Besides the WWDC furore about Tiger, there wasn't much real news. Of course there are a few interesting tidbits like organizations recommending alternative browsers, the iMac not being obsoleted this month and the Sony/LIBRIe being a piece of DRM-ridden junk. Sony, in particular, seems to be taking a bashing for sticking to its own proprietary formats and (most importantly) not looking outside Japan for ideas (i.e., they try to sell to the world what they think the Japanese customer likes, and it's started backfiring on them).
I also had quite a bit of fun with Russell's Qualcomm piece - it's true they are making a lot of 3G chipsets, but I wouldn't rely on them being the main manufacturer next year - in an expanding market, it's just a matter of time before competition catches up with them.
While we're on the performance topic, the Blackberry is a definite success story. Three years ago they found a niche, and now it's all the rage.
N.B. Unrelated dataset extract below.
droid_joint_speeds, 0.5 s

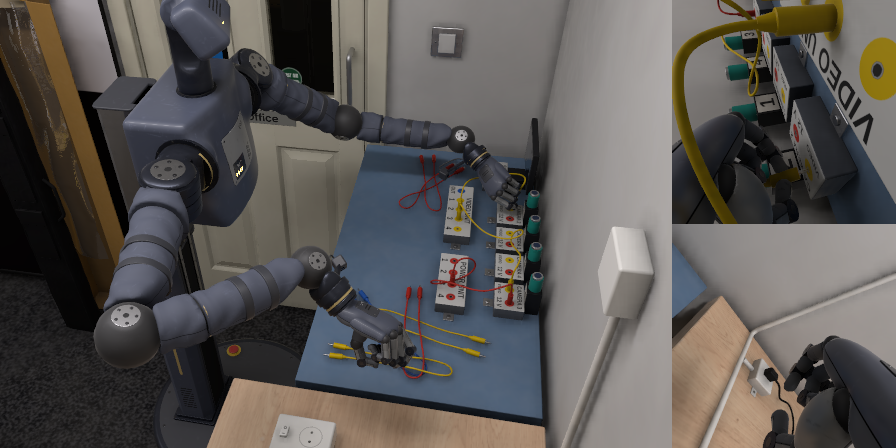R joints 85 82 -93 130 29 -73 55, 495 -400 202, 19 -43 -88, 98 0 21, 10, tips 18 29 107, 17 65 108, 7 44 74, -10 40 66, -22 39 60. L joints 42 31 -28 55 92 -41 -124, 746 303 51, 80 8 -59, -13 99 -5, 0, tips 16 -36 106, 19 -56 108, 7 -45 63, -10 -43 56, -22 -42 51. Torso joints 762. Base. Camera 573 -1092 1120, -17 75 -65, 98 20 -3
And despite the very public death of corporate IM, it's an integral part of one of the few interesting IM solutions out there.
As a last serious note, take a look at Vodafone Inside:Out, which just got off the ground - a nice way to show the world that there are real people making the company tick. If you want to help me make it to the top, vote for my "Inside Out" picture in the Top 10 - one vote per person, please.
I was hard pressed for selecting a single moment of Zen today, so here are the three strangest things I came across:
- Laptops gettting WiMax in 2006. The very notion is extremely strange, considering the power ratings alone.
- Java 5.0 (Erik hit the nail on the head, as far as I'm concerned)
- The phone as a Tri-Corder (but we still can't get off the planet).